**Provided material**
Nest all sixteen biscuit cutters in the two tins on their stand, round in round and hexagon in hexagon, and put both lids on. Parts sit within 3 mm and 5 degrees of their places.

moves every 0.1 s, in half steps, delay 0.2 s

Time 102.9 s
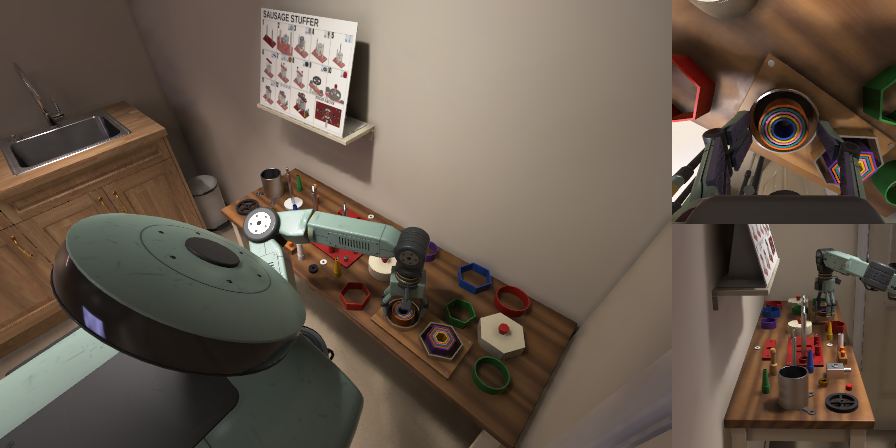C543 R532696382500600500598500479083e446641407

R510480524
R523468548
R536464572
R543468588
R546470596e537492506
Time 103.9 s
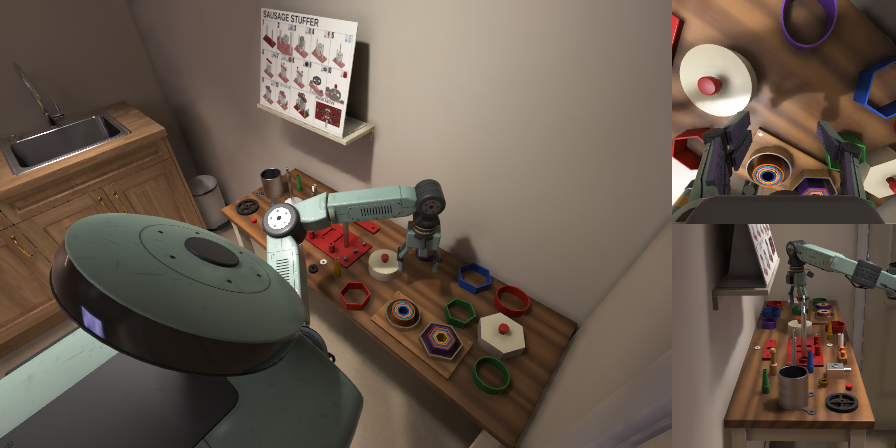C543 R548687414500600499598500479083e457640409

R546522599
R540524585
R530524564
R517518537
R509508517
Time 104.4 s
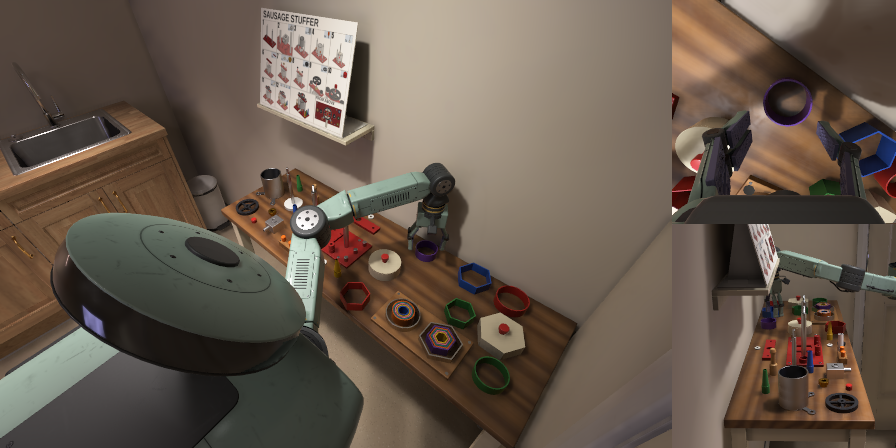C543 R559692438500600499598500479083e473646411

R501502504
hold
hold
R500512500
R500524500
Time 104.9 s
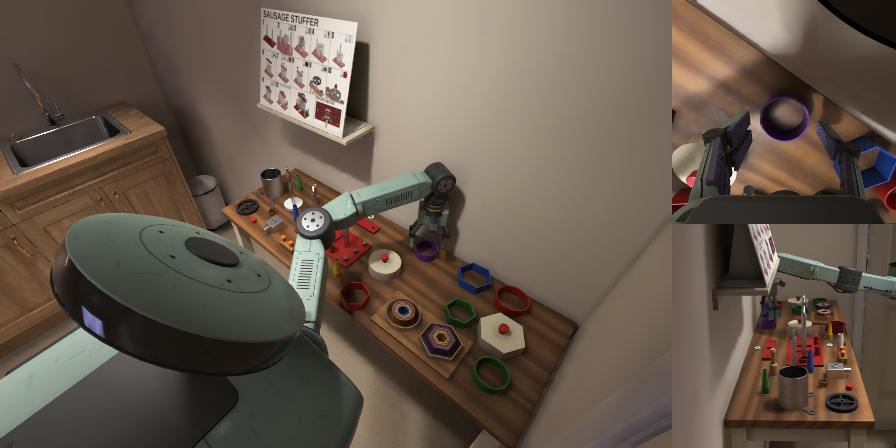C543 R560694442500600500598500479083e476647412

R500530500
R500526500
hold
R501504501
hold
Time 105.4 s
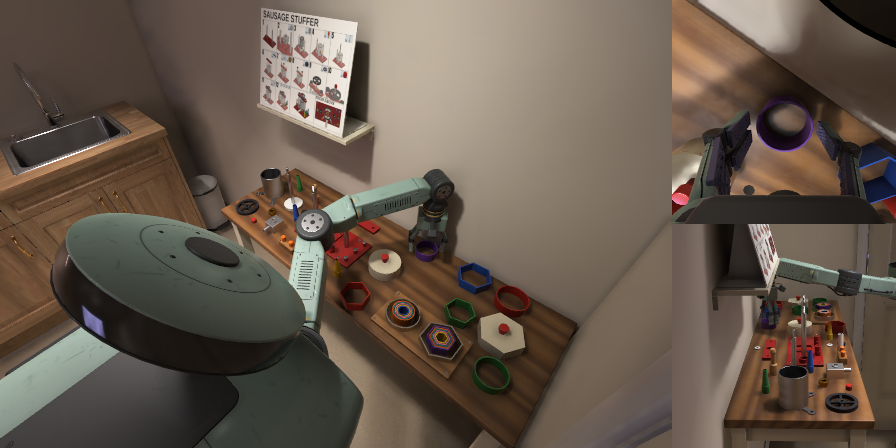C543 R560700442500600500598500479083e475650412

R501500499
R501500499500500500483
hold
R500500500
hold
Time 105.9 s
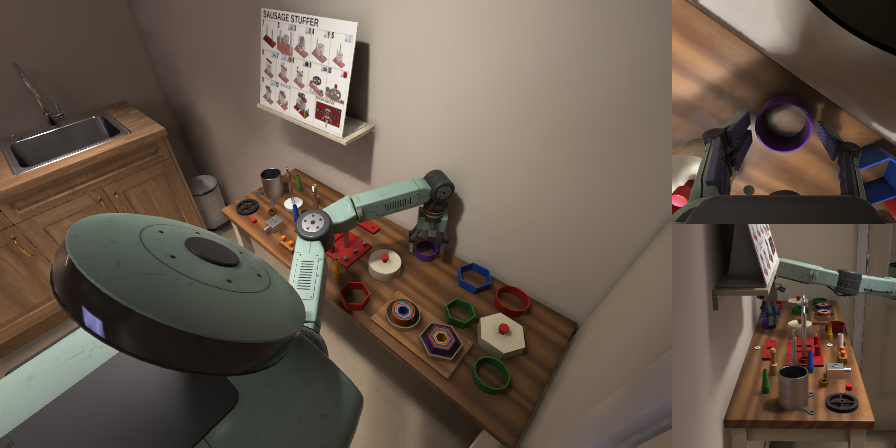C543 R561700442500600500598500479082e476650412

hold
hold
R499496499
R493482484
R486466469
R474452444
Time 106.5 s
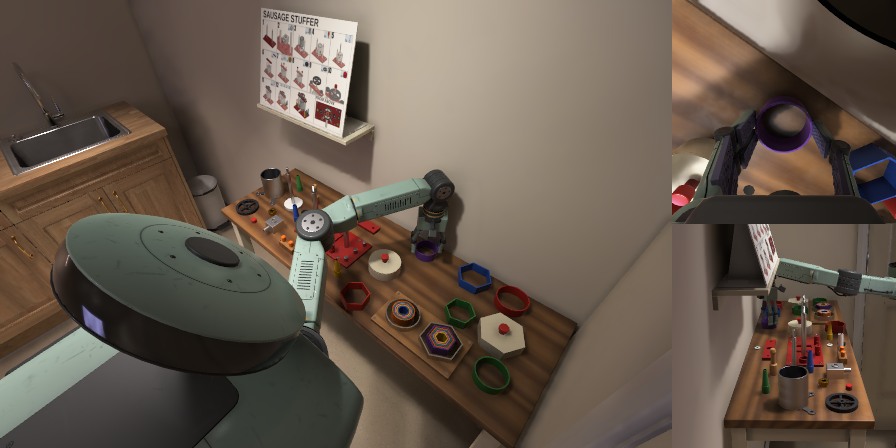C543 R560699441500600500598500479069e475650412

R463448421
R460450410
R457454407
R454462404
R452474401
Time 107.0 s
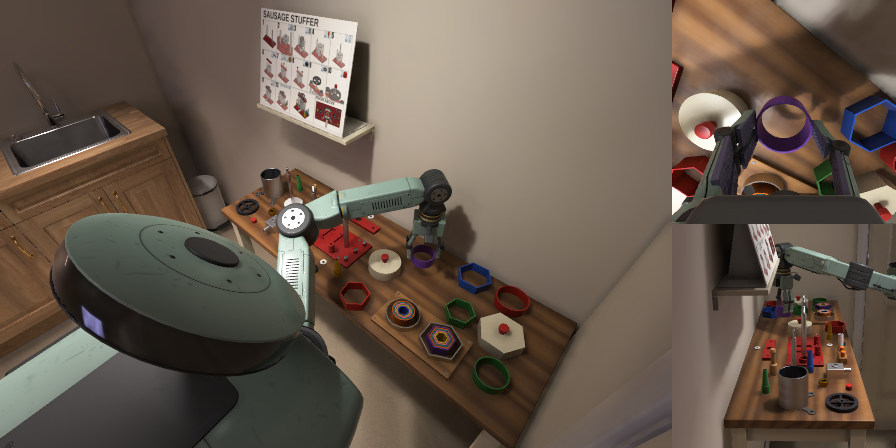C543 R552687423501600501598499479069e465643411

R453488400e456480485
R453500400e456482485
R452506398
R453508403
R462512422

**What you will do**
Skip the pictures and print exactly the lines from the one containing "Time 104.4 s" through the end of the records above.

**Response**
Time 104.4 s
C543 R559692438500600499598500479083e473646411

R501502504
hold
hold
R500512500
R500524500
Time 104.9 s
C543 R560694442500600500598500479083e476647412

R500530500
R500526500
hold
R501504501
hold
Time 105.4 s
C543 R560700442500600500598500479083e475650412

R501500499
R501500499500500500483
hold
R500500500
hold
Time 105.9 s
C543 R561700442500600500598500479082e476650412

hold
hold
R499496499
R493482484
R486466469
R474452444
Time 106.5 s
C543 R560699441500600500598500479069e475650412

R463448421
R460450410
R457454407
R454462404
R452474401
Time 107.0 s
C543 R552687423501600501598499479069e465643411

R453488400e456480485
R453500400e456482485
R452506398
R453508403
R462512422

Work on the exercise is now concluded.